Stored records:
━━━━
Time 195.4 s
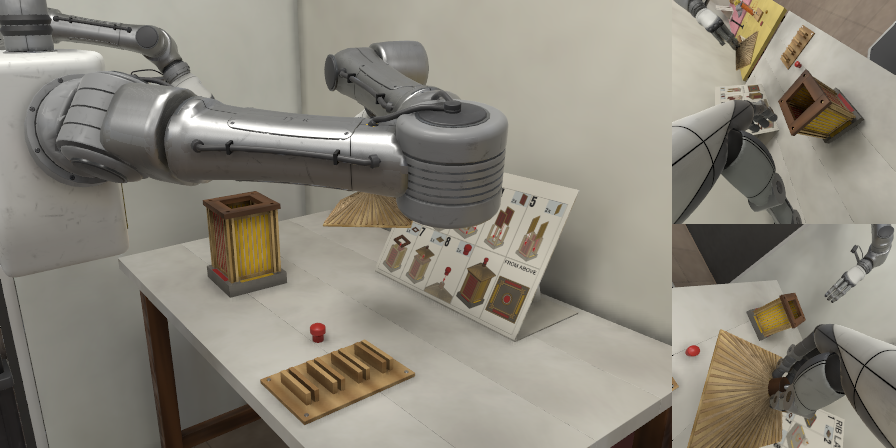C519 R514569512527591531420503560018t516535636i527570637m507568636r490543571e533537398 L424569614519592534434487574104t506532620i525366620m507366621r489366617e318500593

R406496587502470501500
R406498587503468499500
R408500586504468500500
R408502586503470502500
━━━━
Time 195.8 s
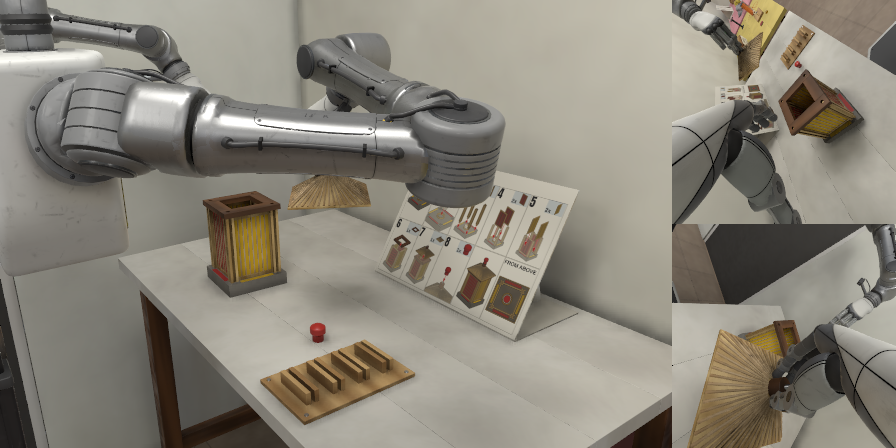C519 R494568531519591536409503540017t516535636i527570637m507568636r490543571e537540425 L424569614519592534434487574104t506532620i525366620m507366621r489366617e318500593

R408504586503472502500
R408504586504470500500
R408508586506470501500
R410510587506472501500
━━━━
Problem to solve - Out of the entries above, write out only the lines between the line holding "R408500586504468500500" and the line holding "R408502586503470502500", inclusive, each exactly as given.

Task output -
R408500586504468500500
R408502586503470502500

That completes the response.